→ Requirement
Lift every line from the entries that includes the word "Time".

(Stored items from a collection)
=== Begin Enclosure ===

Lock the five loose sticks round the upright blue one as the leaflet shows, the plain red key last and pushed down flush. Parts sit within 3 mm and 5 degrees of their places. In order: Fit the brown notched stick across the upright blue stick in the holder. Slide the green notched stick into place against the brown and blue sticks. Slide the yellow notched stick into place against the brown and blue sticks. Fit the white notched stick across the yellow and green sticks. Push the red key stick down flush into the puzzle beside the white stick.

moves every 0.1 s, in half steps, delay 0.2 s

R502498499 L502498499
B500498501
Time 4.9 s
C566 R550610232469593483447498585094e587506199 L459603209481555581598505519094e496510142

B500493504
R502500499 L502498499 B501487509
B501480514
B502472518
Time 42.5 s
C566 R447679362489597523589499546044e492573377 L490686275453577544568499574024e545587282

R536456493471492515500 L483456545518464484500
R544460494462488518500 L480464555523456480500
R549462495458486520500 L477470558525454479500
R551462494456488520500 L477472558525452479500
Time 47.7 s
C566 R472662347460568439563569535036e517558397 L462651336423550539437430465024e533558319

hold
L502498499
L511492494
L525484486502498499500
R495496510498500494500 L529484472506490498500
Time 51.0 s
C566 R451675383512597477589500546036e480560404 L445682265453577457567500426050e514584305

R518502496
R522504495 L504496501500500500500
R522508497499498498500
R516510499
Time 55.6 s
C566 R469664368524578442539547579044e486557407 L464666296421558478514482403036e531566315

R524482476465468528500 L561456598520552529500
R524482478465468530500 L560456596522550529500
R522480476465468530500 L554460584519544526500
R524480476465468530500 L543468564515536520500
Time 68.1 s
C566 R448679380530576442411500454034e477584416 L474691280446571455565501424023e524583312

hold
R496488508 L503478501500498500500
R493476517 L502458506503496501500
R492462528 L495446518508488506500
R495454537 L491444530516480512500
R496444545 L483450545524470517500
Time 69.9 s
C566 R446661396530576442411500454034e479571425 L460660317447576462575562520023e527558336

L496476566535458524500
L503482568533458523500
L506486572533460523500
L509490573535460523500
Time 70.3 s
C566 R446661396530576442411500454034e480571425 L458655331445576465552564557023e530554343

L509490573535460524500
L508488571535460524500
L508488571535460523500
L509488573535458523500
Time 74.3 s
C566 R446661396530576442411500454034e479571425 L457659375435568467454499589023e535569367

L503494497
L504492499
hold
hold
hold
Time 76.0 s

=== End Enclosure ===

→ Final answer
Time 4.9 s
Time 42.5 s
Time 47.7 s
Time 51.0 s
Time 55.6 s
Time 68.1 s
Time 69.9 s
Time 70.3 s
Time 74.3 s
Time 76.0 s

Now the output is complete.